Of course, negative partisanship plays a role. A decade ago, the only people really talking about zoning reform in America were (at the time) small, niche non-profit groups like Strong Towns (proud supporter!) and maybe some academic libertarians at the Cato Institute who no one paid much attention to. Now, as our politics has become increasingly sorted, with Democrats generally representing big cities where the rent is too damn high, urbanism is becoming coded as a left-of-center issue, causing predictable reactions from, presumably, the same people who freak out about “banning cars” when you dare to say that car ownership shouldn’t be effectively mandatory. Even abroad, it seems that urbanism is no longer innocuous enough to avoid the ire of conspiracy theorists.
This is particularly disappointing to me, as I always thought one of the big selling points of urbanism was its totally non-partisan, ideologically-neutral nature. I must have missed the section in the Communist Manifesto where Marx and Engles recommend deregulating our zoning ordinances so that we can build denser, more affordable neighborhoods. Guess that’s what I get for skim-reading.
(Update: Maybe this take was a bit too cynical. This recent story from Montana made me happy. My sense is that if urbanism remains primarily a state/local issue, it’ll remain mostly nonpartisan, whereas if it gains more salience at the national level, it’ll probably continue to polarize. In any case, maybe I should take Zappa’s advice.)

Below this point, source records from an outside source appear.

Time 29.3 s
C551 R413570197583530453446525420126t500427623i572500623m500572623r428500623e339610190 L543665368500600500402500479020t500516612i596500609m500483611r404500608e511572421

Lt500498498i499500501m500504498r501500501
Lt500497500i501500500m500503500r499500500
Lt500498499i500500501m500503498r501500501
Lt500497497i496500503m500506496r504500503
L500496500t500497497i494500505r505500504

In all seriousness though, the biggest reason for my unwavering urbanism is that it feels like such low-hanging fruit to me. I don’t know if I’d go so far as to say that I believe in a housing theory of everything, but… yeah I do kind of buy it, actually. In addition to helping us tame our out-of-control housing prices, living in a walkable place just seems like a better, healthier way to live. I’m not a doctor, so forgive me for this unsolicited medical advice, but I’m pretty confident when I say that spending most of our time indoors, sitting stationary on our asses, is NOT the healthiest way for human beings to live. I hope that’s not too controversial.

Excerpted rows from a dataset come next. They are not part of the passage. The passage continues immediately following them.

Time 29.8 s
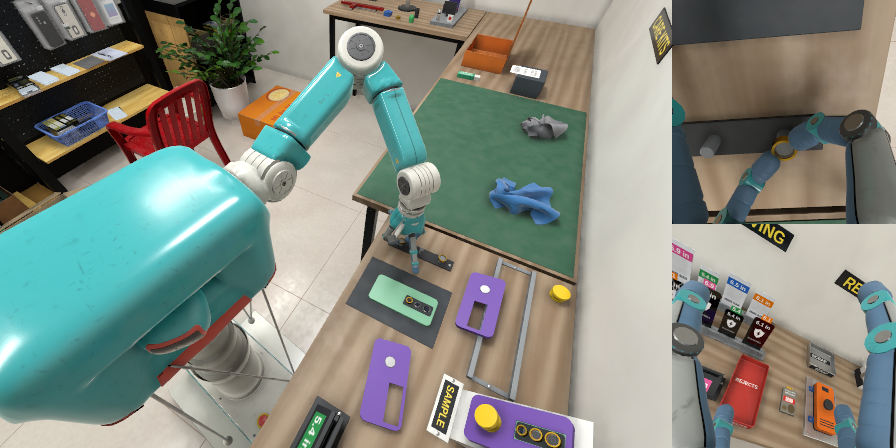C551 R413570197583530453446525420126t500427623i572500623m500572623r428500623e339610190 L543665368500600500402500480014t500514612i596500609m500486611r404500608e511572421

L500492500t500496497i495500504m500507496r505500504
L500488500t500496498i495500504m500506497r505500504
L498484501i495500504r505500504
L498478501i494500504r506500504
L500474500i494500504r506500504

In other words, urbanism seems like one of those rare silver bullets that could actually solve many problems simultaneously.

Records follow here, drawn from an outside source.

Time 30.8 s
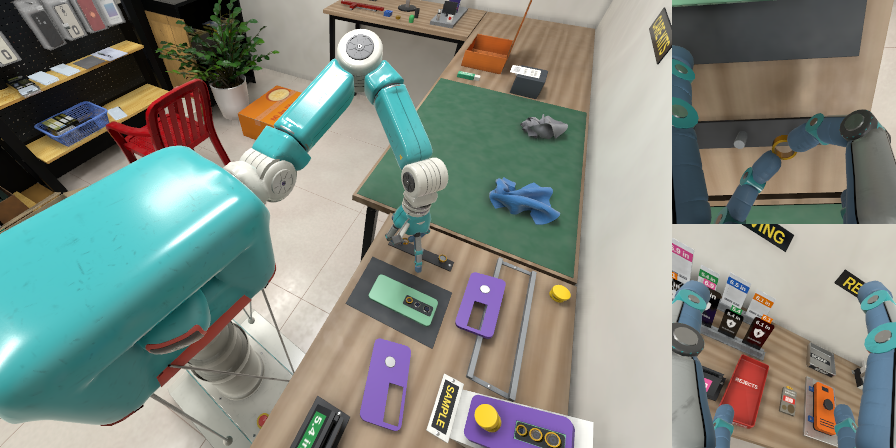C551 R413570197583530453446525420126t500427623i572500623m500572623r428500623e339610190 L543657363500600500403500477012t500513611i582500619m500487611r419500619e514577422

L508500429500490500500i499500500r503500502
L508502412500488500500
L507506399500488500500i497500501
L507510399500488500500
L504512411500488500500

There’s also just a certain ineffable vibe I get from vibrant cities. When I walk through Tokyo, I look around with the same sense of awe that I would if I were trekking through the Amazon or hiking in the Rockies. It’s just a marvel to witness, and there’s something even more marvelous about the fact that dumb, bipedal apes like us are responsible for building it all. There’s just something kind of magical about that.
Or, when I look at these narrow buildings in Kyoto and notice how different they are in terms of age and design, and I get a sense of how organic it all feels. No one planned for these two buildings to fit perfectly next to each other, it’s just what people are able to do when they don’t have too many arbitrary restrictions telling them not to.
And if you’re the type of person who grumbles at all this and says, “No! I like my car-centric suburban neighborhood!” that’s fine. No one is coming to take that away from you. I’d just like there to be more options for people like me who actually want to go outside, touch grass, try new foods once in a while, and maybe even interact with other people. And if you’ve never tried living that way before, honestly, have you really lived?
It's incredible how low housing prices are in Japan too. It's really taken a lot of the sting out of their economic stagnation. That's one thing they've figured out. Build out of wood, don't build to last, tear a building down every few decades and build it back bigger and denser
Urbanism being coded left of center should be great since over 90% of city governments are governed by democrats. Sure state governments can get in the way, but if California and NY instituted Japanese style zoning laws, we’d have 3 Tokyos in 50 years. The problem is that having Japanese style zoning laws takes less government interference, and Democratic politicians tend to no believe that less regulation solves any problem.